"Her head is getting turned, poor girl. I feel sorry for her."
"Such ridiculous flattery! And really it is difficult to understand. She is pretty, and speaks French; neither the one thing nor the other is uncommon, I believe. Do you see anything remarkable in her?"
"Well, she is rather more than pretty; and there's a certain cleverness in her talk. But at her age this kind of thing is ruinous. I blame Mrs. Lessingham. She should bid her stay at home and mind her baby."
"By-the-bye, what truth is there in that story? The Naples affair, you know?"
"N'en sais rien. But I hear odd things about her husband. Mr. Bickerdike knew him a few years ago. He ran through a fortune, and fell into most disreputable ways of life. Somebody was saying that he got his living as 'bus-conductor, or something of the kind."
"I could imagine that, from the look of him."
It was Mrs. Lessingham's Wednesday evening. The house at Craven Hill opened its doors at ten o'clock, and until midnight there was no lack of company. Singular people, more or less; distinguished from society proper by the fact that all had a modicum of brains. Some came from luxurious homes, some from garrets. Visitors from Paris were frequent; their presence made a characteristic of the salon. This evening, for instance, honour was paid by the hostess to M. Amedeee Silvenoire, whose experiment in unromantic drama had not long ago gloriously failed at the Odeon; and Madame Jacquelin, the violinist, was looked for.

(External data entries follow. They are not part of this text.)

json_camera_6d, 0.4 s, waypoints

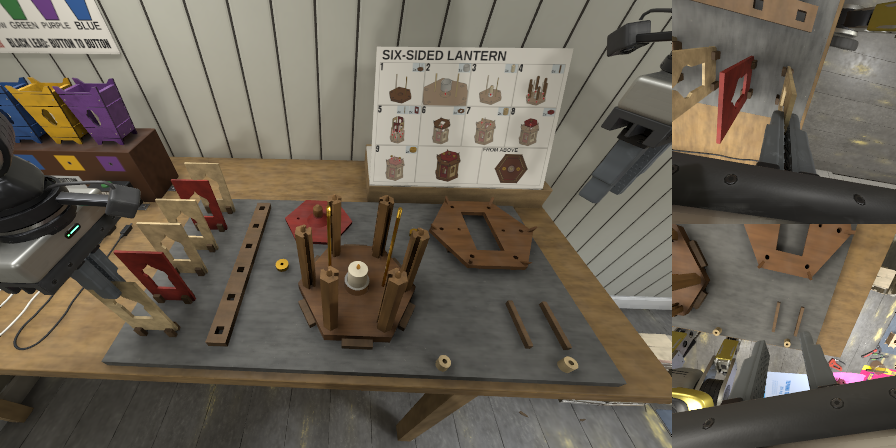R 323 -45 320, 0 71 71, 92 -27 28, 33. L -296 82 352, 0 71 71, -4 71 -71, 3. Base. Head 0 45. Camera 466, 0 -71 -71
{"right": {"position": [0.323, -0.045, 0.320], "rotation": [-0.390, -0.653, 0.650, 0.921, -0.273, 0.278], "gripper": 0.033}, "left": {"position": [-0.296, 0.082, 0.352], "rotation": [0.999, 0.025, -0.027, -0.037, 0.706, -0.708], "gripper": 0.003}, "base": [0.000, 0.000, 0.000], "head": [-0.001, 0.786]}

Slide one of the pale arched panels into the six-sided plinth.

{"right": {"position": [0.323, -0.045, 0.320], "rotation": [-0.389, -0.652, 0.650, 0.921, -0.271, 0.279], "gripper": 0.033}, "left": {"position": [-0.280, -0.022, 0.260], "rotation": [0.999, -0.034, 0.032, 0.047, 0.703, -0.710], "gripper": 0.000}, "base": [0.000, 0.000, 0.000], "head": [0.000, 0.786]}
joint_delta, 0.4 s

Mrs. Lessingham had not passed a season in London for several years. When, at the end of April, she took this house, there came to live with her the widow and daughter of a man of letters who had died in poverty. She had known the Delphs in Paris, in the days when Cecily was with her and in the winter just past she had come upon Irene Delph copying at the Louvre; the girl showed a good deal of talent but was hard beset by the difficulty of living whilst she worked. In the spirit of her generous brother, Mrs. Lessingham persuaded the two to come and live with her through the season; a room in the house was a studio for Irene, who took to portraits. Mrs. Delph, a timid woman whose nerves had failed under her misfortunes, did not appear on formal occasions like the present, but Irene was becoming an ornament of the drawing-room. To be sure, but for her good looks and her artistic aptitude, she would not have been here-no reason, perhaps, for stinted praise of her friend's generosity.

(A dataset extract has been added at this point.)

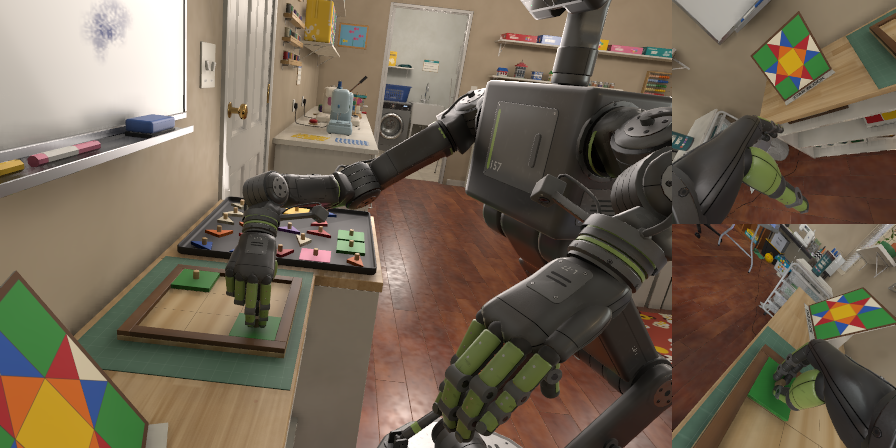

An enjoyable thing to see Mrs. Lessingham in conversation with one of her French guests. She threw off full fifteen years, and looked thirty at most. Her handsome features had a vivid play of expression in harmony with the language she was speaking; her eyes were radiant as she phrased a thought which in English would have required many words for the—blunting of its point. M. Silvenoire, who—with the slight disadvantage of knowing no tongue but his own—was making a study of English social life, found himself at ease this evening for the first time since he had been in London. Encouraged to talk his best, he frankly and amusingly told Mrs. Lessingham of the ideas he had formed regarding conversation in the drawing-rooms of English ladies.

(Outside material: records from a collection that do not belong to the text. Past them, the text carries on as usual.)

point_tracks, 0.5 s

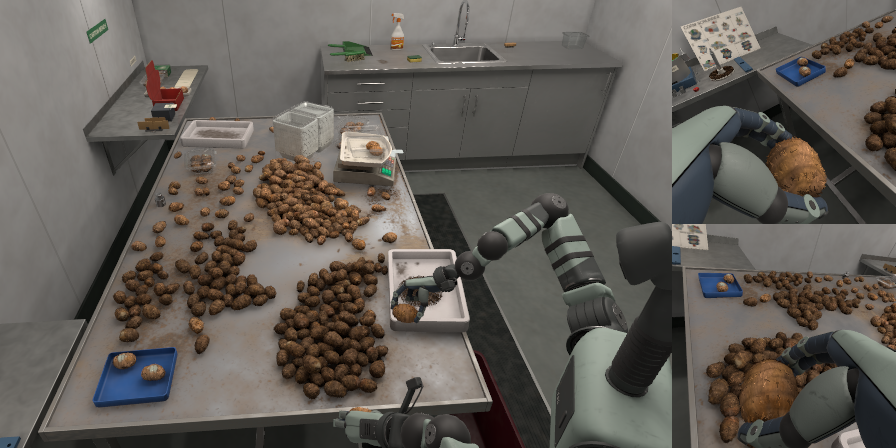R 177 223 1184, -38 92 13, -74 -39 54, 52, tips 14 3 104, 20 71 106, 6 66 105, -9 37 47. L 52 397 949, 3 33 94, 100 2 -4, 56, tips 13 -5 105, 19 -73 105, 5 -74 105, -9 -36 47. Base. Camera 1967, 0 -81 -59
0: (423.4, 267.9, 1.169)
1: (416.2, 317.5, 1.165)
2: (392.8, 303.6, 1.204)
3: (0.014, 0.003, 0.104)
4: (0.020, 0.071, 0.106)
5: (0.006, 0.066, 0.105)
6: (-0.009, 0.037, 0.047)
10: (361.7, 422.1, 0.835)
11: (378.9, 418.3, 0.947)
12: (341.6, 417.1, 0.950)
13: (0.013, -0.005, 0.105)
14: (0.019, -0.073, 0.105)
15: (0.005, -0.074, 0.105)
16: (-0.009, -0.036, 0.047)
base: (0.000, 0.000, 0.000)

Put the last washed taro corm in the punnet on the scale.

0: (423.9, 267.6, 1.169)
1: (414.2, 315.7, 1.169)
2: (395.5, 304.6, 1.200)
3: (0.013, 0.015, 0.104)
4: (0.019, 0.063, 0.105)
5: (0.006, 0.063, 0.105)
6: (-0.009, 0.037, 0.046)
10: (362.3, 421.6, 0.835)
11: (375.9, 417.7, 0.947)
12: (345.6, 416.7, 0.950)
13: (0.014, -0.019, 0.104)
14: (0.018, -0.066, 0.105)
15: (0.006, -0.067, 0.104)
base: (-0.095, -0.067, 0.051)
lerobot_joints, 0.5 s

"Civilization is spreading among us," she replied, with a laugh. "Once or twice it has been my privilege to introduce young Frenchmen, who were studying our language, to English families abroad, and in those cases I privately recommended to them a careful study of Anthony Trollope's novels, that they might learn what is permissible in conversation and what is not. But here and there in London you will find it possible to discuss things that interest reasonable beings."